Alone and still, I watch the empty landscape where she was seconds ago. This is a dead end. The ocean creeps uncomfortably close to her cabin and the waves offer unproductive thoughts. I shiver as if someone shakes me. Gravity pulls at me in the sand but I make myself walk. There are people who fight and people who desert. And I’m a fighter. I cannot help that. I’m probably destined to be killed in action. When I get to the car, the low murky sun is at the horizon. Days are shortening. Sunset is the sad hour that holds me.
As the sky loses its intensity of light, questions swim in my mind; front crawl, breast stroke, and backstroke. The drive home seems longer than the day. I am able to look at my life with more objectivity than usual; travel does this. If I had thought about death sooner, it would have intensified life. You know, the squeeze of the lemon and a pinch of salt makes all the difference.
Death was always on the way, but the fact that I didn’t know when it would arrive took away from its precision and finiteness. So I treated life as an inexhaustible well. But everything happens a certain number of times, and a very small number really. How many more times will I remember a certain afternoon of my childhood, the afternoon that’s so much part of me that I can’t conceive of my life without it. Perhaps four or five times more. Perhaps not even. How many times will I watch the full moon rise? Perhaps twenty. And yet I lived as if it all seemed so limitless. I would have made fewer foolish mistakes.
Enough backward imaginings. I need to accept the past as past without denying it or discarding it. It was what it was. Right now my goal vibrates nonstop in each side of my brain like tocsins (alarm bells). Or is it a death knell? Temptations rely on such seconds. It’s all they need. I thought she could. Now I know she can’t. I need to find someone else. If not, there’s nothing but the morgue.
Yesterday I didn’t know a Ms. Gauge. Is she an invitation or a warning? What if thousands like her walk the earth, returned from a cruise, mute with fresh tattoos? An inky embarrassment, a token of forestalled fate, a premise for a dystopian dance? Could this be my fate?

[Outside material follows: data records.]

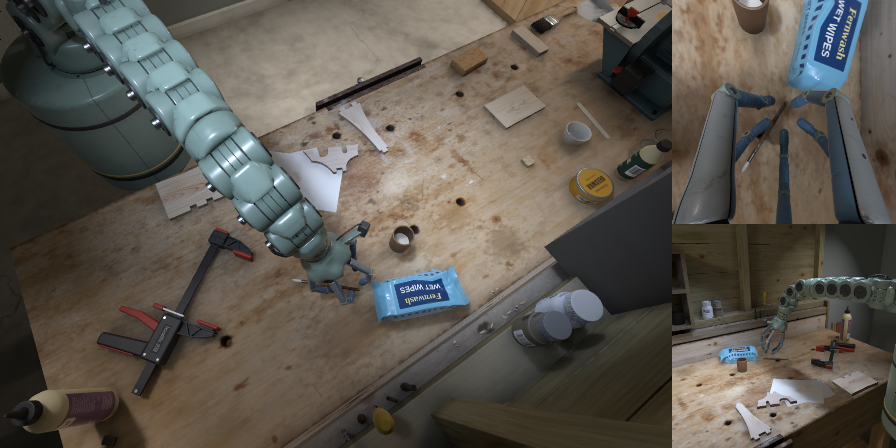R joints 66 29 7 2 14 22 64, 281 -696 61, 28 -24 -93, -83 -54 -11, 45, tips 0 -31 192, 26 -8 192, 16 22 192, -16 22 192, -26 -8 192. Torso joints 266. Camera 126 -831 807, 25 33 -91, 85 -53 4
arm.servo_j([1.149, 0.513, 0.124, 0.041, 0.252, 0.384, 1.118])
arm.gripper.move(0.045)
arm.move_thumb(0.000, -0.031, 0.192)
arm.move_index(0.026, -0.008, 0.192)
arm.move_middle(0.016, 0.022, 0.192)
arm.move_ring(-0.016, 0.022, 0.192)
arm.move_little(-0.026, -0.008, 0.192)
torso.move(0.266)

Yesterday is centuries away. My death progresses and it takes away enterprise. It adds to the deterioration of body functions, breathing and balance. I am resigned that every day represents more and more subtracted from less and less. While I am still able and keen to score overtime, I need to find someone else to get me closer to what is seeming like an iceberg in the mist, the inexplicable reality of the Luminous Liminality. But who?